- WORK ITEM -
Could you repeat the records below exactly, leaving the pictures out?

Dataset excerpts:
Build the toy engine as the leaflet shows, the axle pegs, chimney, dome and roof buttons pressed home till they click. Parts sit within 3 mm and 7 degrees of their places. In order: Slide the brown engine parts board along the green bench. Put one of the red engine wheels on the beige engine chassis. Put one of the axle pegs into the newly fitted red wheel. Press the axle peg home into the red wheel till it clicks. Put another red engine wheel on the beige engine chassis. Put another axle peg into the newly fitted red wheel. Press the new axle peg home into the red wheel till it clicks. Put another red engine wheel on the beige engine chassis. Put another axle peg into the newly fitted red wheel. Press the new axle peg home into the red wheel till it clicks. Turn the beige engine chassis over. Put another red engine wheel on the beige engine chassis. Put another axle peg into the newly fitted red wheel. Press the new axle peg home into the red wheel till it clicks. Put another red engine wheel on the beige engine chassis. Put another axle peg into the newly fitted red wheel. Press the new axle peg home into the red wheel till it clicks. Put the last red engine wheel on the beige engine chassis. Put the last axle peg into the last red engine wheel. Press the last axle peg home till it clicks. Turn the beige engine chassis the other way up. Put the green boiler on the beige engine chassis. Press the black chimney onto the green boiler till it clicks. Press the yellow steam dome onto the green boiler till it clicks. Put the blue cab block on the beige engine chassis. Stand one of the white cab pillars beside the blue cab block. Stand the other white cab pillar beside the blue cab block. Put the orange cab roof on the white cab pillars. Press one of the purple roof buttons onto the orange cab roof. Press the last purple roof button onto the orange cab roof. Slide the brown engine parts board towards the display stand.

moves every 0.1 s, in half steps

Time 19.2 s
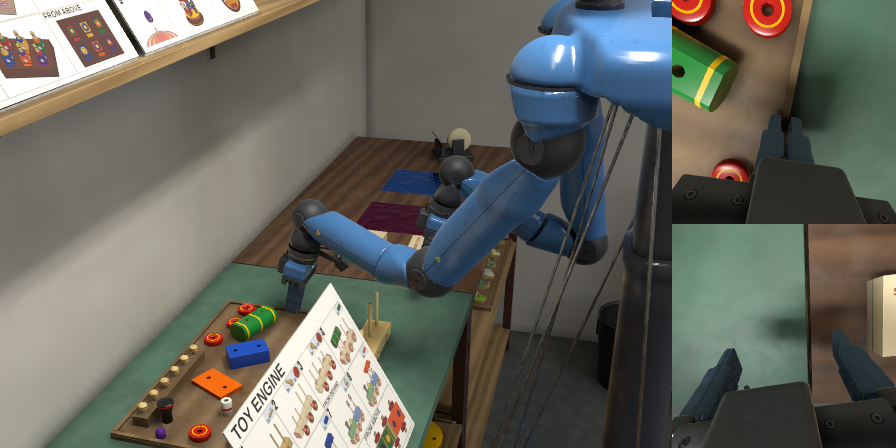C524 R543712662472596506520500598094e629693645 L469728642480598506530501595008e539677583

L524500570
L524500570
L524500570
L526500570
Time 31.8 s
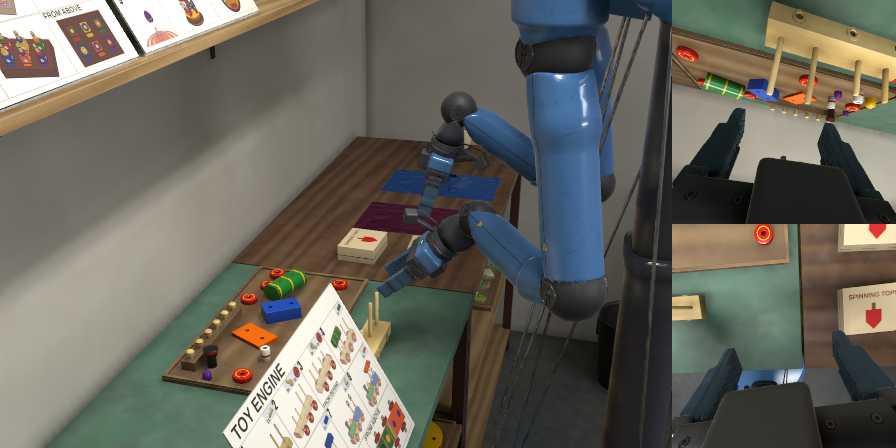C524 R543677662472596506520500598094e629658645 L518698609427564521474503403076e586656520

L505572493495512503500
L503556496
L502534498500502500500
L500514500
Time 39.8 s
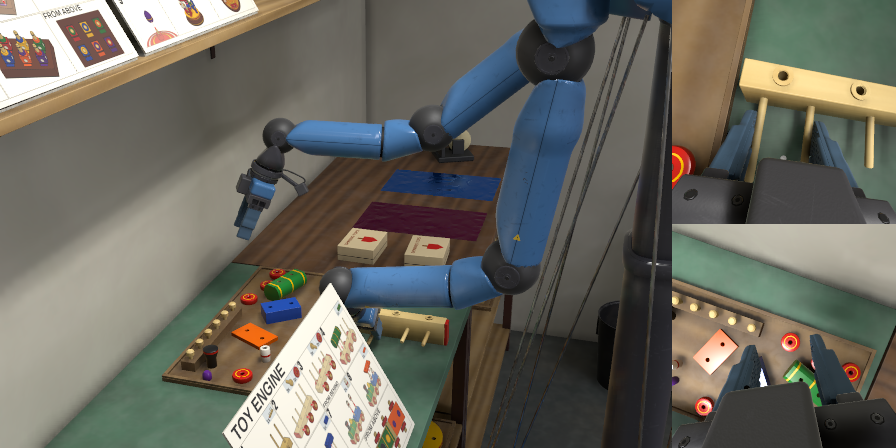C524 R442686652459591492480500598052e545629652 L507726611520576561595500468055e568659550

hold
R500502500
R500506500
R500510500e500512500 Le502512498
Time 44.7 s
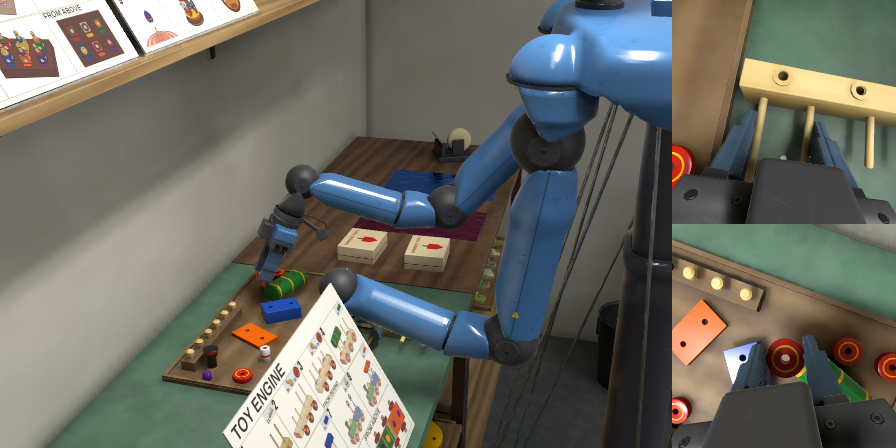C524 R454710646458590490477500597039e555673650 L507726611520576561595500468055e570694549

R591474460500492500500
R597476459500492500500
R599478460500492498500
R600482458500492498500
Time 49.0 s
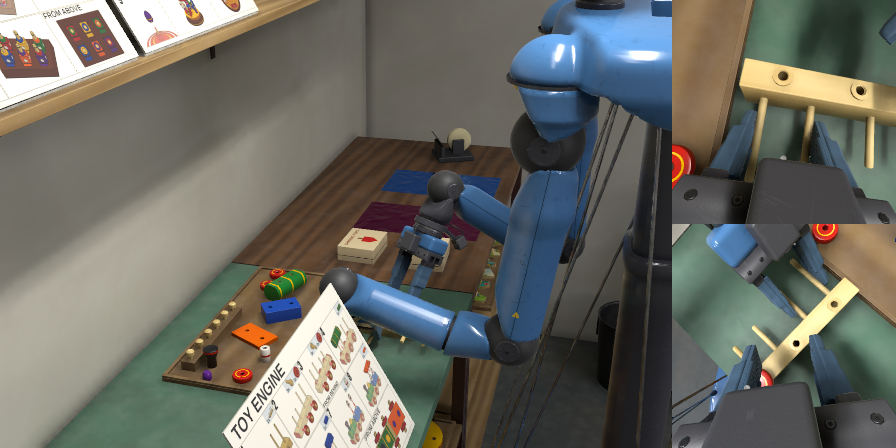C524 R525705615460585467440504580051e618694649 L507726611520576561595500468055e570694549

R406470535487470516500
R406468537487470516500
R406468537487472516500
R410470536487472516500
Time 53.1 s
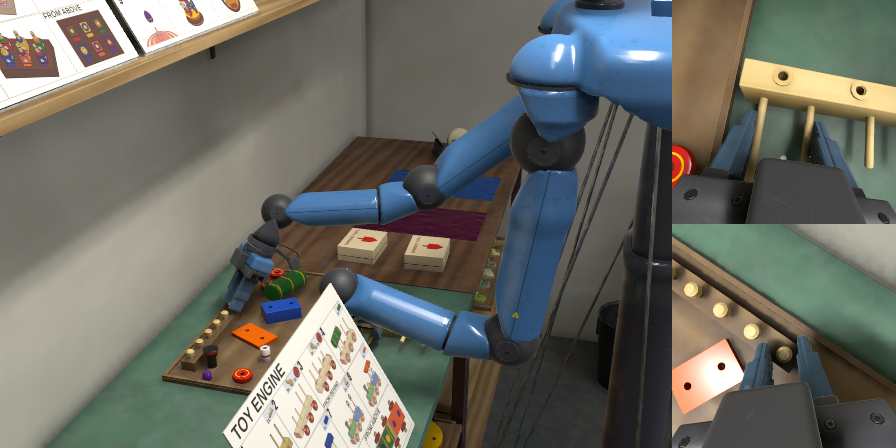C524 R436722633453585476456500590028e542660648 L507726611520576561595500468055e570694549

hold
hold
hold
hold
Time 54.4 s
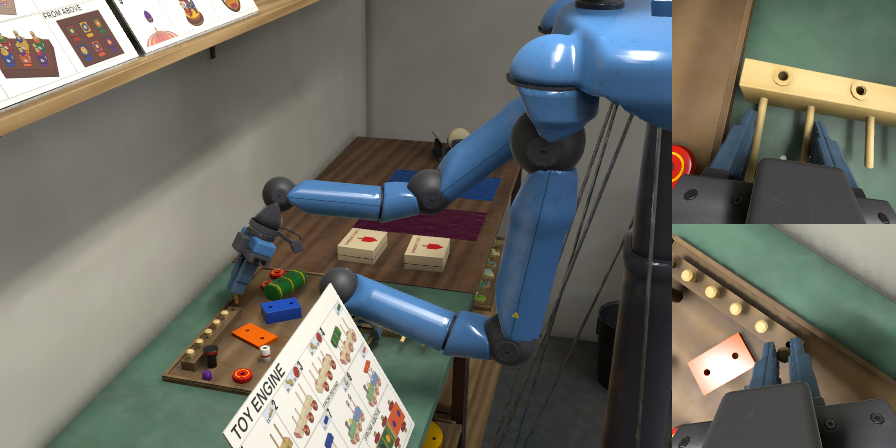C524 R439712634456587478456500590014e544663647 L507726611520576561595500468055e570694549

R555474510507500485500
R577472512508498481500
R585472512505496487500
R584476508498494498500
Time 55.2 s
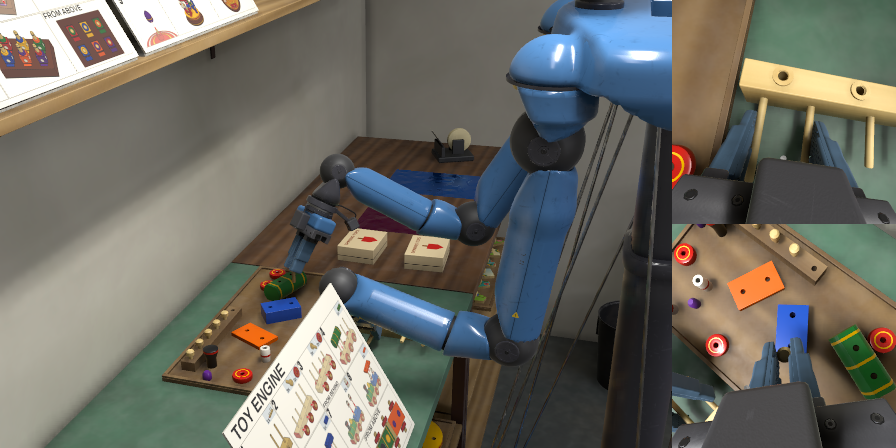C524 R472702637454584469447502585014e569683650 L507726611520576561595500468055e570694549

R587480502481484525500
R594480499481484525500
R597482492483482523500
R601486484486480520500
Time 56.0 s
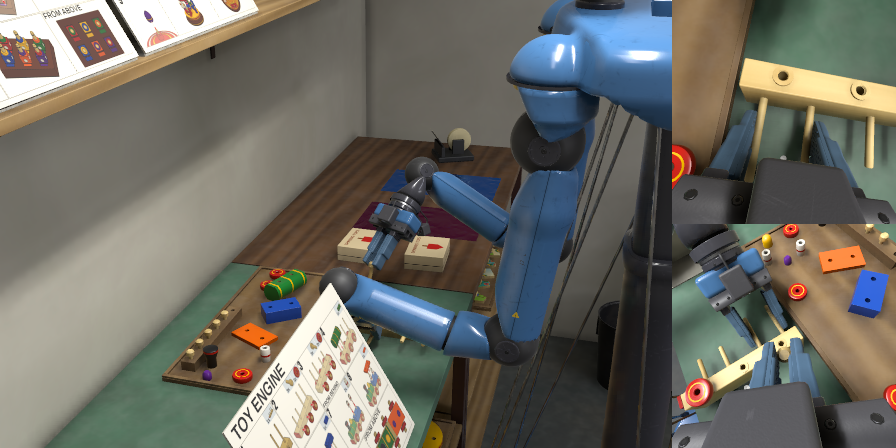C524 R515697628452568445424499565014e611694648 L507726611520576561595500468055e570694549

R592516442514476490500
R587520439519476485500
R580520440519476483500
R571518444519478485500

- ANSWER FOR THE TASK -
Build the toy engine as the leaflet shows, the axle pegs, chimney, dome and roof buttons pressed home till they click. Parts sit within 3 mm and 7 degrees of their places. In order: Slide the brown engine parts board along the green bench. Put one of the red engine wheels on the beige engine chassis. Put one of the axle pegs into the newly fitted red wheel. Press the axle peg home into the red wheel till it clicks. Put another red engine wheel on the beige engine chassis. Put another axle peg into the newly fitted red wheel. Press the new axle peg home into the red wheel till it clicks. Put another red engine wheel on the beige engine chassis. Put another axle peg into the newly fitted red wheel. Press the new axle peg home into the red wheel till it clicks. Turn the beige engine chassis over. Put another red engine wheel on the beige engine chassis. Put another axle peg into the newly fitted red wheel. Press the new axle peg home into the red wheel till it clicks. Put another red engine wheel on the beige engine chassis. Put another axle peg into the newly fitted red wheel. Press the new axle peg home into the red wheel till it clicks. Put the last red engine wheel on the beige engine chassis. Put the last axle peg into the last red engine wheel. Press the last axle peg home till it clicks. Turn the beige engine chassis the other way up. Put the green boiler on the beige engine chassis. Press the black chimney onto the green boiler till it clicks. Press the yellow steam dome onto the green boiler till it clicks. Put the blue cab block on the beige engine chassis. Stand one of the white cab pillars beside the blue cab block. Stand the other white cab pillar beside the blue cab block. Put the orange cab roof on the white cab pillars. Press one of the purple roof buttons onto the orange cab roof. Press the last purple roof button onto the orange cab roof. Slide the brown engine parts board towards the display stand.

moves every 0.1 s, in half steps

Time 19.2 s
C524 R543712662472596506520500598094e629693645 L469728642480598506530501595008e539677583

L524500570
L524500570
L524500570
L526500570
Time 31.8 s
C524 R543677662472596506520500598094e629658645 L518698609427564521474503403076e586656520

L505572493495512503500
L503556496
L502534498500502500500
L500514500
Time 39.8 s
C524 R442686652459591492480500598052e545629652 L507726611520576561595500468055e568659550

hold
R500502500
R500506500
R500510500e500512500 Le502512498
Time 44.7 s
C524 R454710646458590490477500597039e555673650 L507726611520576561595500468055e570694549

R591474460500492500500
R597476459500492500500
R599478460500492498500
R600482458500492498500
Time 49.0 s
C524 R525705615460585467440504580051e618694649 L507726611520576561595500468055e570694549

R406470535487470516500
R406468537487470516500
R406468537487472516500
R410470536487472516500
Time 53.1 s
C524 R436722633453585476456500590028e542660648 L507726611520576561595500468055e570694549

hold
hold
hold
hold
Time 54.4 s
C524 R439712634456587478456500590014e544663647 L507726611520576561595500468055e570694549

R555474510507500485500
R577472512508498481500
R585472512505496487500
R584476508498494498500
Time 55.2 s
C524 R472702637454584469447502585014e569683650 L507726611520576561595500468055e570694549

R587480502481484525500
R594480499481484525500
R597482492483482523500
R601486484486480520500
Time 56.0 s
C524 R515697628452568445424499565014e611694648 L507726611520576561595500468055e570694549

R592516442514476490500
R587520439519476485500
R580520440519476483500
R571518444519478485500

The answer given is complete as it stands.